The Coast Guard response center in Juneau got a call from the Ocean Eagle at around 7:15 p.m. The tug was taking on water in the vessel’s engine room.

Lt. Ray Jamros and his helicopter crew were in Juneau Wednesday evening when the call came in. They had just medevaced an elderly woman from Haines.

“So we had gotten her to Juneau and we were planning on staying put in Juneau for the night because of the weather and then we got the call,” Jamros explained.

Southeast has been experiencing severe winter weather since late Sunday. Jamros and his crew left Juneau around 10:30 Wednesday night in difficult flying conditions.

“Most of the way down it was blowing snow,” Jamros said. “We couldn’t see much at all. It was essentially white-out conditions with turbulence the whole way down.”
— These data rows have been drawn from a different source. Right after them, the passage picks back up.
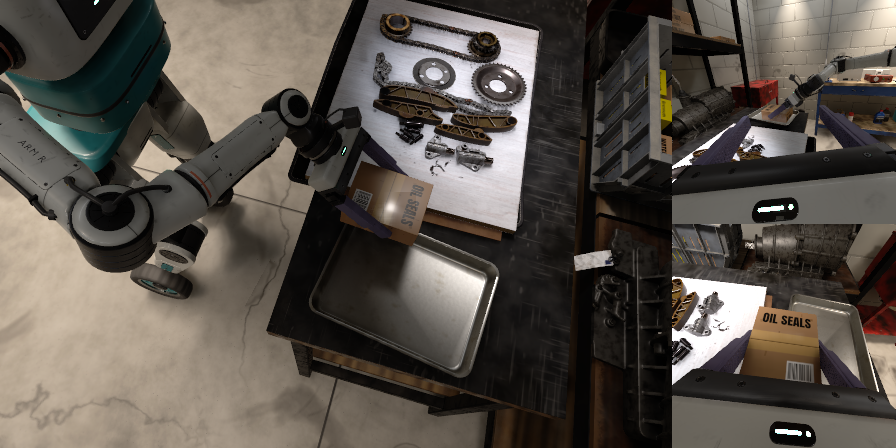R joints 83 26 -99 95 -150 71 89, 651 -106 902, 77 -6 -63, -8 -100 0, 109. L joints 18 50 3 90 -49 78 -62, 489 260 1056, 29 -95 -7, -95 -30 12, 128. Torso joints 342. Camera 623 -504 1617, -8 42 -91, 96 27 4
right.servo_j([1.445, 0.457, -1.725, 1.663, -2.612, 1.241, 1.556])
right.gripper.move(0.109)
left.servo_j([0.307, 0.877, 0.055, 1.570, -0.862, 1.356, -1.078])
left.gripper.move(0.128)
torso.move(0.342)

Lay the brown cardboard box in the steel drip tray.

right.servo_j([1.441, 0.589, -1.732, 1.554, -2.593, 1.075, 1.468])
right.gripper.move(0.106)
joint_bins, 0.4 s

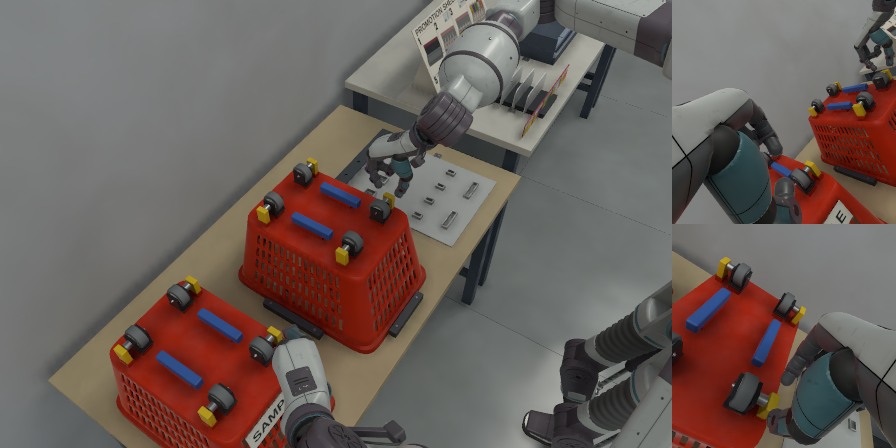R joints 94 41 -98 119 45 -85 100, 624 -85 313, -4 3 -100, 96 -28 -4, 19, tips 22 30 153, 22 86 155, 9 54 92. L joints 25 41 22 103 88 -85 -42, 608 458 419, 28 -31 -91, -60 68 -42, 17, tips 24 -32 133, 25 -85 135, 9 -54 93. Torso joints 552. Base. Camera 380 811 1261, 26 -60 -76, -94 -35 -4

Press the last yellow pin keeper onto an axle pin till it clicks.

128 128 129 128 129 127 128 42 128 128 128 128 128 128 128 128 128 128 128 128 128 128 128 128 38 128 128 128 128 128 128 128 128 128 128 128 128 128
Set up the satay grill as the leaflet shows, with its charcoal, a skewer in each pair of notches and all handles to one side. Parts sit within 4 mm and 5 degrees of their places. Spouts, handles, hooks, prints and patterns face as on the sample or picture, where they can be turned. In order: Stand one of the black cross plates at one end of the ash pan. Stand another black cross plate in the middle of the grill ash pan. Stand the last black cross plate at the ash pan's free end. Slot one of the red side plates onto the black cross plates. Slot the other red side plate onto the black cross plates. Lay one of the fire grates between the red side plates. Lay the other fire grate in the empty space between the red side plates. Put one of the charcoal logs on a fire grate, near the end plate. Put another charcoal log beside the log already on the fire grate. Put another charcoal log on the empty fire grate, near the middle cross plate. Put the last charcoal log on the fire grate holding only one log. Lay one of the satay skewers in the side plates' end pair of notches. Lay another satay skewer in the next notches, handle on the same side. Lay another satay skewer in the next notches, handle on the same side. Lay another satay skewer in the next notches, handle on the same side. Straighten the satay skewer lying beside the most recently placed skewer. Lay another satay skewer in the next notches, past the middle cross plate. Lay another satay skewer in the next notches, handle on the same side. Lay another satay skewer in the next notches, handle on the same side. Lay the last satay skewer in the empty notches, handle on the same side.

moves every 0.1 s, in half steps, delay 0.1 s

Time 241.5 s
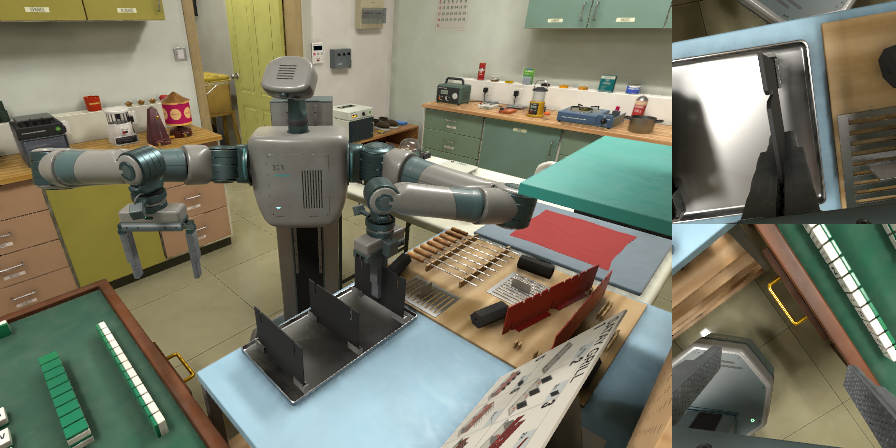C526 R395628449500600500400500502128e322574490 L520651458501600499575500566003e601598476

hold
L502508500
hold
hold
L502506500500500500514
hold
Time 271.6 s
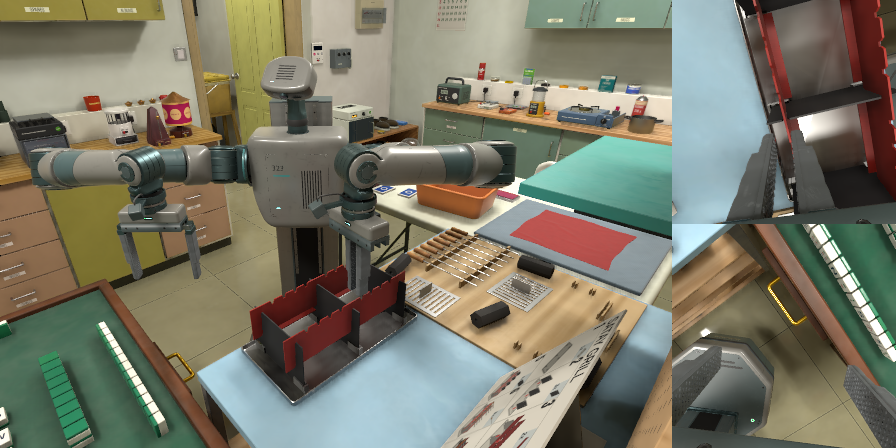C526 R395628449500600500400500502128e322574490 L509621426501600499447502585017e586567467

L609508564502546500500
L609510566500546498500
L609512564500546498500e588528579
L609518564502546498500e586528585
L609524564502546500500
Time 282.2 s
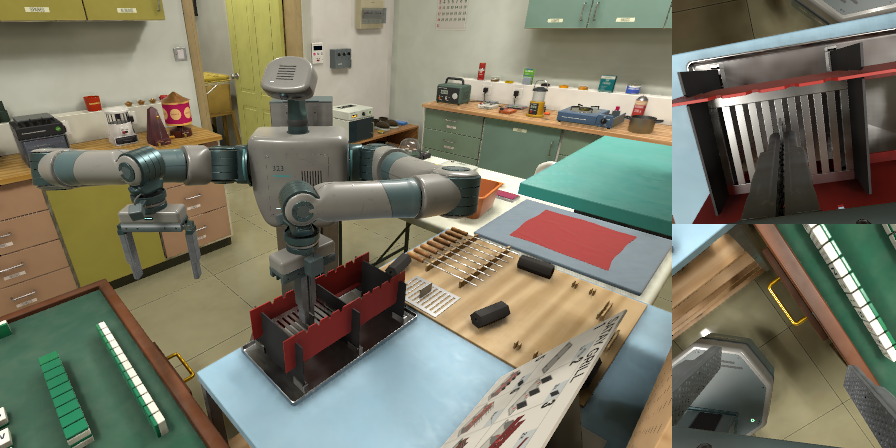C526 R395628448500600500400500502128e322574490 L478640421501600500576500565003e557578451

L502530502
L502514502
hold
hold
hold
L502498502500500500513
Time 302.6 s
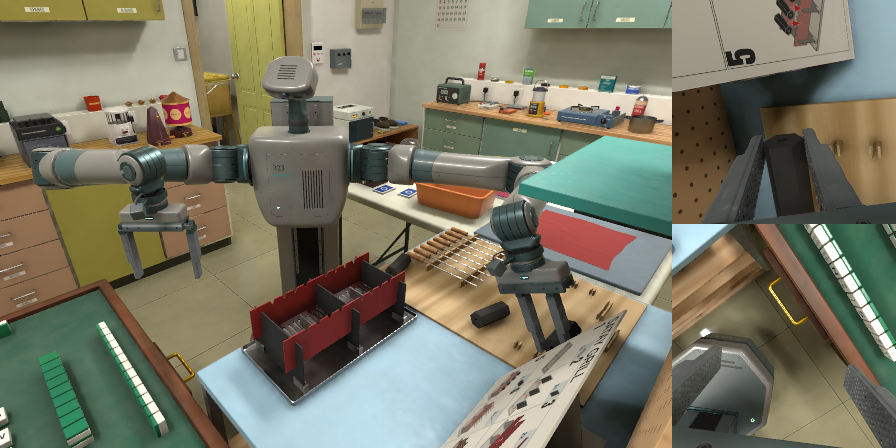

Jamros said usually they’ll turn off the outside lights on the helicopter to improve visibility during a white-out.

Once they arrived at the stricken tug and barge, visibility improved

Jamros said it was obvious the tug had taken on water, but the Ocean Eagle’s five-man crew had moved to safety.

“They had put on survival suits, gotten onto the barge,” explained Jamros. “They found one of the container boxes on there that they were able to open up and take shelter in from the wind and the snow and the seas and they were all ready to go when we got there.”

The crewmen were hoisted aboard the helicopter for the return flight to Sitka. Again, Jamros said the weather proved uncooperative.

“The whole way back to Sitka was also white-out conditions until we got back into Sitka Sound, we could see the lights of the town here,” said Jamros.

The status of the Ocean Eagle remains uncertain. In most vessel groundings, the Coast Guard returns the next day to do a flyover and look for oil or other fuel spills, but Jamros said continued bad weather on Thursday prevented a flight back to Sumner Strait. 

According to a Coast Guard press release, there is an estimated  110,000 gallons of diesel fuel between the tug and barge.
The Ocean Eagle and barge refloated and drifted to Alvin Cove at approximately 3 a.m. Thursday morning (3-2-17).  

The Coast Guard Cutter Liberty arrived on scene at 7:30 a.m. with pollution response equipment. The Coast Guard Cutter Maple arrived shortly thereafter. Both cutters remain on scene looking for signs of pollution and verifying nearby aids to navigation.

Commercial tugs contracted by the Ocean Eagle’s owner are also now on scene to dewater, effect repairs and mitigate potential pollution.